Tuning interlayer spacing of MoS₂ for enhanced hydrogen evolution reaction

The MoS₂ structure engineering including hybrid structure construction and material self-optimization (edge sites improvement and phase transition), is a potential solution to boost photocatalytic hydrogen evolution reaction (HER) performance. Among the influence factors to MoS₂ structure, the interlayer distance, which is a significant and non-ignorable parameter, plays a momentous role in tuning the photoelectric property and photocatalytic activity of MoS₂. Here, we prepare MoS₂ with different interlayer distances, and explore the corresponding optical and electrical properties. As the MoS₂ interlayer spacing expands, the MoS₂-1.12 (interlayer spacing 1.12 nm) is equipped with optimal light absorption ability, broadened energy band structure, high carrier mobility, and good electron transfer performance, compared to the MoS₂-0.87 (interlayer spacing 0.87 nm) and MoS₂-0.62 (interlayer spacing 0.62 nm).

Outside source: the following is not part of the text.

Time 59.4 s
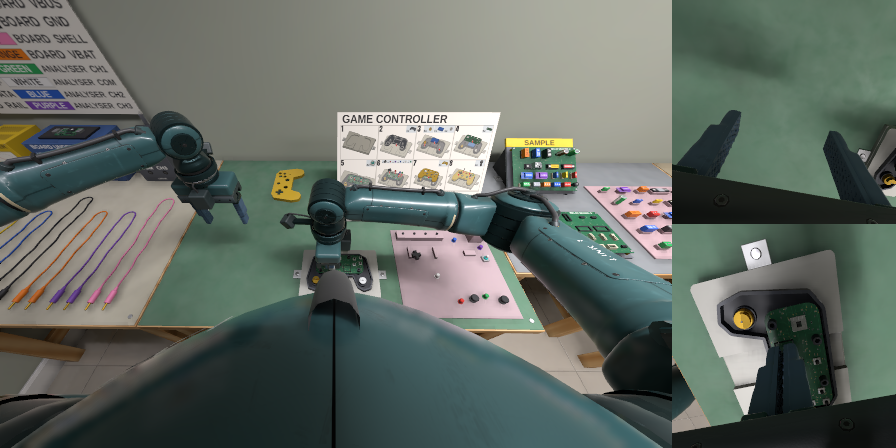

Consequently, the sample MoS₂-1.12 possesses better HER performance (hydrogen production rate 311.28 μmol/g/h) than the MoS₂-0.87 and MoS₂-0.62. In addition, the MoS₂ @Au core-shell structure with optimal interlayer distance is designed to further enhance the HER ability, and the H₂ production rate of the MoS₂-1.12@Au (773.4 μmol/g/h) is 2.48 times than that of the MoS₂-1.12. The remarkable enhancement originates from the additional plasmonic Au nanoparticles. These results are significant for developing promising MoS₂-based photocatalysts in the field of photocatalytic HER.